Par ailleurs, un algorithme est construit par des êtres humains, et à partir de données passées, et de ce fait il peut contribuer à reproduire des biais et inégalités présents dans l’esprit des personnes qui l’ont conçu ou dans ces données. Ainsi, plusieurs entreprises ont dû renoncer à utiliser des algorithmes de recrutement après avoir constaté que les profils féminins étaient systématiquement écartés des offres de postes techniques. Par ailleurs, la recherche de l’égalité peut passer non seulement par la lutte contre les discriminations, mais aussi par la recherche de diversité. Or, un algorithme présente un risque non négligeable de recrutement de profils très homogènes, c’est-à-dire le fait de recruter toujours le même type de profil pour le même type de poste.

Finalement, l’analytique RH et les algorithmes apportent un soutien à la lutte contre les discriminations, tout en engendrant de nouveaux risques en la matière.

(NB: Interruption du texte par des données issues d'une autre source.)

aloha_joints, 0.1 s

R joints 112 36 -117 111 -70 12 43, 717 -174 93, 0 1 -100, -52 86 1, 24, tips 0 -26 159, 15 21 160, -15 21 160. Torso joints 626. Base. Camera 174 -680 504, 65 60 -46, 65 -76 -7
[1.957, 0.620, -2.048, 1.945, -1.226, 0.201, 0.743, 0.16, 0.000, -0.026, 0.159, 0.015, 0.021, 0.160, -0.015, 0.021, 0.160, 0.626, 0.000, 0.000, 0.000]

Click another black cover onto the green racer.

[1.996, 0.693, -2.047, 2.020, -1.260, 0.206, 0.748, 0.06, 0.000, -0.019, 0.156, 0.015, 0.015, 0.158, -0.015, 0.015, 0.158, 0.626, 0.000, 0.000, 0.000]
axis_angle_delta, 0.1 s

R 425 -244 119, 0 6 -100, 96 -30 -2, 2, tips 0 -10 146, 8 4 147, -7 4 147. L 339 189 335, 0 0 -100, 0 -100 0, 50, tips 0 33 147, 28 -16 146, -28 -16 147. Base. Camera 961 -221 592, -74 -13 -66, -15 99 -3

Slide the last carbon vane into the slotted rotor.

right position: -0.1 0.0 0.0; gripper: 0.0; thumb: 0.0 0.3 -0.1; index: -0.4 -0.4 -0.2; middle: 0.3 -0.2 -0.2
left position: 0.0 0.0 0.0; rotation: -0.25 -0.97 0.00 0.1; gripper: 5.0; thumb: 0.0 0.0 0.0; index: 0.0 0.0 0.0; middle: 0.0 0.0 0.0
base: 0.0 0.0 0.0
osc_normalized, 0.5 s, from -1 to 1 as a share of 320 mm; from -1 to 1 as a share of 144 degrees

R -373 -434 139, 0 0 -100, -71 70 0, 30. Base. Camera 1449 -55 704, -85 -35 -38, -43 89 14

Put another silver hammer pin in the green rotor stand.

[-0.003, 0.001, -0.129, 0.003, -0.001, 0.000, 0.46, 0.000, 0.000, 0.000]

Il est alors nécessaire que la fonction RH assume toute sa responsabilité dans ce domaine, par exemple en rappelant les enjeux de non-discrimination et de diversité aux personnes expertes des données qui conçoivent ce type d’outils et en s’assurant bien que les outils contribuent plutôt que nuisent à la diversité.

(1) Voir par exemple les travaux de Cathy O’Neil.

(2) Le testing consiste entre autres à envoyer plusieurs CV identiques, avec uniquement un paramètre qui change (par exemple, le patronyme), pour mesurer l’effet de celui-ci sur la probabilité que le CV soit sélectionné.